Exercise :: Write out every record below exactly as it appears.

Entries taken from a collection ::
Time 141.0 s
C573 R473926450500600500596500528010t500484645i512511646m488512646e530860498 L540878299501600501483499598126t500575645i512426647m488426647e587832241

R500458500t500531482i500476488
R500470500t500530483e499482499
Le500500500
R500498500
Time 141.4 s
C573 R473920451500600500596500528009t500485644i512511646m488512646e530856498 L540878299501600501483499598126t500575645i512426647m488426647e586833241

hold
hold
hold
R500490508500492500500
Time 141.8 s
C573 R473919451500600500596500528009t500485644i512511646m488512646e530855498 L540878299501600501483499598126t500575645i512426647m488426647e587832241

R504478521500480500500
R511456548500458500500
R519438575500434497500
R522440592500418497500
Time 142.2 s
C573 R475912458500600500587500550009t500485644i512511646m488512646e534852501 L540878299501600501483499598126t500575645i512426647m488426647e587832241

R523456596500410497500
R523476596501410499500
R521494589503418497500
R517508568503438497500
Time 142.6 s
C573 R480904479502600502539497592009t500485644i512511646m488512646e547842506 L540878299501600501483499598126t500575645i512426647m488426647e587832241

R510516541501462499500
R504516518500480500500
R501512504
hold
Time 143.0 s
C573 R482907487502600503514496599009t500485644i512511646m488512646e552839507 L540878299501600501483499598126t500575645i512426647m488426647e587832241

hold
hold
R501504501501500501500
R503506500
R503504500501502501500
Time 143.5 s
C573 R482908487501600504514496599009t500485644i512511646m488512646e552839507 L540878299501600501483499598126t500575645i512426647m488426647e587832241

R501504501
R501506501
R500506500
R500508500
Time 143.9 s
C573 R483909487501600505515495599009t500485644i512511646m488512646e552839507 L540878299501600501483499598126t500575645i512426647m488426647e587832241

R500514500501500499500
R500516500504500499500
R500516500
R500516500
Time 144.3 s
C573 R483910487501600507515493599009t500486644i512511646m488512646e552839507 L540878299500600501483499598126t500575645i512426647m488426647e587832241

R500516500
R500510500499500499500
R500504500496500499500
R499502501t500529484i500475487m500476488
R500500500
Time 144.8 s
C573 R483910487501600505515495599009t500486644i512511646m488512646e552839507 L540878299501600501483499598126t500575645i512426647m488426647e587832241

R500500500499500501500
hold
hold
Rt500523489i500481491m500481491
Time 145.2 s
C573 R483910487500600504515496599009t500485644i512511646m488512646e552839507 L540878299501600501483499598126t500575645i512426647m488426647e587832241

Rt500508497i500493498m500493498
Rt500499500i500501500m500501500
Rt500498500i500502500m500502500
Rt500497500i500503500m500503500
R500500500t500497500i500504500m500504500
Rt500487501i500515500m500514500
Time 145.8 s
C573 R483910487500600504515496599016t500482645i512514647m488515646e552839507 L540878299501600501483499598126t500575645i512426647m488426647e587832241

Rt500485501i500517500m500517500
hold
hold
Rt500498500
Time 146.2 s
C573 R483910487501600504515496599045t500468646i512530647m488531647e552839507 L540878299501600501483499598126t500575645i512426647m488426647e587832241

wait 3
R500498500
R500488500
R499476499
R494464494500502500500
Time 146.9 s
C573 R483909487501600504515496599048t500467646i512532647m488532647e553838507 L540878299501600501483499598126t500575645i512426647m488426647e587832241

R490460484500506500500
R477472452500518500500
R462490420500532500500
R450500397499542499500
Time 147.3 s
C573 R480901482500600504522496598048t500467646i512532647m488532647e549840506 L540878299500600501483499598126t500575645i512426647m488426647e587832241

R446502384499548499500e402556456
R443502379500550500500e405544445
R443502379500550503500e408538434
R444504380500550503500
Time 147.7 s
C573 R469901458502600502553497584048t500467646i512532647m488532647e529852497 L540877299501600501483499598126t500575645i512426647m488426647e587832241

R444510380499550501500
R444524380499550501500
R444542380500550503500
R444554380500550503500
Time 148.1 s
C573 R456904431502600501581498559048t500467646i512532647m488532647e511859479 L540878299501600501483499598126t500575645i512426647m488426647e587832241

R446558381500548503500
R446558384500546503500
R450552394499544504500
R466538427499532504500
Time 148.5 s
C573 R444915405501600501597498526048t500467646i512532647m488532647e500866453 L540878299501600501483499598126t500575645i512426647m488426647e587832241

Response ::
Time 141.0 s
C573 R473926450500600500596500528010t500484645i512511646m488512646e530860498 L540878299501600501483499598126t500575645i512426647m488426647e587832241

R500458500t500531482i500476488
R500470500t500530483e499482499
Le500500500
R500498500
Time 141.4 s
C573 R473920451500600500596500528009t500485644i512511646m488512646e530856498 L540878299501600501483499598126t500575645i512426647m488426647e586833241

hold
hold
hold
R500490508500492500500
Time 141.8 s
C573 R473919451500600500596500528009t500485644i512511646m488512646e530855498 L540878299501600501483499598126t500575645i512426647m488426647e587832241

R504478521500480500500
R511456548500458500500
R519438575500434497500
R522440592500418497500
Time 142.2 s
C573 R475912458500600500587500550009t500485644i512511646m488512646e534852501 L540878299501600501483499598126t500575645i512426647m488426647e587832241

R523456596500410497500
R523476596501410499500
R521494589503418497500
R517508568503438497500
Time 142.6 s
C573 R480904479502600502539497592009t500485644i512511646m488512646e547842506 L540878299501600501483499598126t500575645i512426647m488426647e587832241

R510516541501462499500
R504516518500480500500
R501512504
hold
Time 143.0 s
C573 R482907487502600503514496599009t500485644i512511646m488512646e552839507 L540878299501600501483499598126t500575645i512426647m488426647e587832241

hold
hold
R501504501501500501500
R503506500
R503504500501502501500
Time 143.5 s
C573 R482908487501600504514496599009t500485644i512511646m488512646e552839507 L540878299501600501483499598126t500575645i512426647m488426647e587832241

R501504501
R501506501
R500506500
R500508500
Time 143.9 s
C573 R483909487501600505515495599009t500485644i512511646m488512646e552839507 L540878299501600501483499598126t500575645i512426647m488426647e587832241

R500514500501500499500
R500516500504500499500
R500516500
R500516500
Time 144.3 s
C573 R483910487501600507515493599009t500486644i512511646m488512646e552839507 L540878299500600501483499598126t500575645i512426647m488426647e587832241

R500516500
R500510500499500499500
R500504500496500499500
R499502501t500529484i500475487m500476488
R500500500
Time 144.8 s
C573 R483910487501600505515495599009t500486644i512511646m488512646e552839507 L540878299501600501483499598126t500575645i512426647m488426647e587832241

R500500500499500501500
hold
hold
Rt500523489i500481491m500481491
Time 145.2 s
C573 R483910487500600504515496599009t500485644i512511646m488512646e552839507 L540878299501600501483499598126t500575645i512426647m488426647e587832241

Rt500508497i500493498m500493498
Rt500499500i500501500m500501500
Rt500498500i500502500m500502500
Rt500497500i500503500m500503500
R500500500t500497500i500504500m500504500
Rt500487501i500515500m500514500
Time 145.8 s
C573 R483910487500600504515496599016t500482645i512514647m488515646e552839507 L540878299501600501483499598126t500575645i512426647m488426647e587832241

Rt500485501i500517500m500517500
hold
hold
Rt500498500
Time 146.2 s
C573 R483910487501600504515496599045t500468646i512530647m488531647e552839507 L540878299501600501483499598126t500575645i512426647m488426647e587832241

wait 3
R500498500
R500488500
R499476499
R494464494500502500500
Time 146.9 s
C573 R483909487501600504515496599048t500467646i512532647m488532647e553838507 L540878299501600501483499598126t500575645i512426647m488426647e587832241

R490460484500506500500
R477472452500518500500
R462490420500532500500
R450500397499542499500
Time 147.3 s
C573 R480901482500600504522496598048t500467646i512532647m488532647e549840506 L540878299500600501483499598126t500575645i512426647m488426647e587832241

R446502384499548499500e402556456
R443502379500550500500e405544445
R443502379500550503500e408538434
R444504380500550503500
Time 147.7 s
C573 R469901458502600502553497584048t500467646i512532647m488532647e529852497 L540877299501600501483499598126t500575645i512426647m488426647e587832241

R444510380499550501500
R444524380499550501500
R444542380500550503500
R444554380500550503500
Time 148.1 s
C573 R456904431502600501581498559048t500467646i512532647m488532647e511859479 L540878299501600501483499598126t500575645i512426647m488426647e587832241

R446558381500548503500
R446558384500546503500
R450552394499544504500
R466538427499532504500
Time 148.5 s
C573 R444915405501600501597498526048t500467646i512532647m488532647e500866453 L540878299501600501483499598126t500575645i512426647m488426647e587832241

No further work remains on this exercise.